We can construct such a group in the following way:

First take $\mathbb F_q \rtimes \mathbb F_q^{\times}$.

Then take a product of two isomorphic abelian groups $X \times Y$, where $X\cong Y$. (This notation appears strange but is more convenient.)

Choose an action of $\mathbb F_q \rtimes \mathbb F_q^{\times}$ on $X\times Y$ by automorphisms where $\mathbb F_q^{\times}$ fixes $X$ but some element sends $X$ to $Y$.

Then choose an extension $1 \to X \times Y \to G \to \mathbb F_q \rtimes \mathbb F_q^{\times}$ where previous action is the action by conjugation and the inverse image of $\mathbb F_q^{\times}$ has a normal subgroup $H$ containing $X$ with complement $Y$. $G,H$ is a pair of the type you desire. These are the only type of pair satisfying conditions 1 to 3.
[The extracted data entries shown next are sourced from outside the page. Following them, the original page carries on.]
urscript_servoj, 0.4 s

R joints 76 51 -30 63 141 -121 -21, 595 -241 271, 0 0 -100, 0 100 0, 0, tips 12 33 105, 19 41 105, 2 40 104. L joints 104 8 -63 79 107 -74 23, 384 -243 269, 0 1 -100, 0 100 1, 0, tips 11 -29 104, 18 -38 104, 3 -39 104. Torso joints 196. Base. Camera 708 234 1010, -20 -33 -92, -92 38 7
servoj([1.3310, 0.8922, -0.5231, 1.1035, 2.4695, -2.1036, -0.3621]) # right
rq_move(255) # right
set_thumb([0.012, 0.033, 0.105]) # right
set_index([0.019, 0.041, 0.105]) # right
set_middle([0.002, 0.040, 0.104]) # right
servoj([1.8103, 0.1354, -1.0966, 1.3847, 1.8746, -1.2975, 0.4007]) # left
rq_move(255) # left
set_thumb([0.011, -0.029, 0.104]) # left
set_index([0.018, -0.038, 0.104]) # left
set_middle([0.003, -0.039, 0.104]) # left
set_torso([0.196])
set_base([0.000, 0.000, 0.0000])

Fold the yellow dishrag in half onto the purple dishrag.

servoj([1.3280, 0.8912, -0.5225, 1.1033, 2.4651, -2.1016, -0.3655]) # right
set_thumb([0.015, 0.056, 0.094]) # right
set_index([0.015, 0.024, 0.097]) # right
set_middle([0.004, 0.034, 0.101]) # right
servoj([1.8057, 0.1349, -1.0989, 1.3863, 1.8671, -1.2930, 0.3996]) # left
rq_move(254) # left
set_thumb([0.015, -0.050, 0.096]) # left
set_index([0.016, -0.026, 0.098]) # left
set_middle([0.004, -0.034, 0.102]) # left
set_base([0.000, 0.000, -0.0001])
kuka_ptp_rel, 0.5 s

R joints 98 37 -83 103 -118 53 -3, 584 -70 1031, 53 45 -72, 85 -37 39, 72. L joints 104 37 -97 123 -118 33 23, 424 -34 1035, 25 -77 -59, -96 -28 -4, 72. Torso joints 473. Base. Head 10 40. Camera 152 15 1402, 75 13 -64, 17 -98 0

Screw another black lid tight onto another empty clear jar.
The choice of extension is the only fiddly bit in terms of such a classification. I don't know how to classify these types of extensions - maybe by some type of group cohomology? However, extensions of $1 \to X \times Y \to N \to \mathbb F_q^{\times}$ can be easily classified - they consist of pairs of an extension $1 \to X \to H \to \mathbb F_q^\times$ (itself classified by maps $\mathbb F_q^{\times} \to X$) and an action of $Y$ on $H$ which fixes the components, which is just a map $Y \otimes \mathbb F_q^\times \to X$. But I don't know how many lifts each of these will have to the whole group.

But note that lots of easy extensions, like semidirect products, do satisfy these conditions!

To prove that this is actually a pair of the type you desire, first note that $H$ is an extension of a cyclic group by an abelian group where the abelian group is central, hence it is abelian. Then note that the order of $G$ is $q(q-1)|X|^2=|H|^2 +(q-1)|X|^2$, but the normalizer of $H$ contains the inverse image of $\mathbb F_q^{\times}$ so it has size at least $(q-1)|X|^2$, so we just need to find a double coset of size $|H|^2$. Let $g\in g$ be such that $gXg^{-1}=Y$. Then I claim $gHg^{-1} \cap H=1$, producing the coset. Since $g$ cannot be in the inverse image of $\mathbb F_q^{\times}$, the image of $H \cap gHg^{-1}$ in $\mathbb F_q \rtimes \mathbb F_q^{\times}$ is trivial, so any intersection must lie in $X \times Y$. But $H \cap X \times Y = X$, and $gXg^{-1}=Y$, and $X \cap Y=1$, so the intersection is trivial.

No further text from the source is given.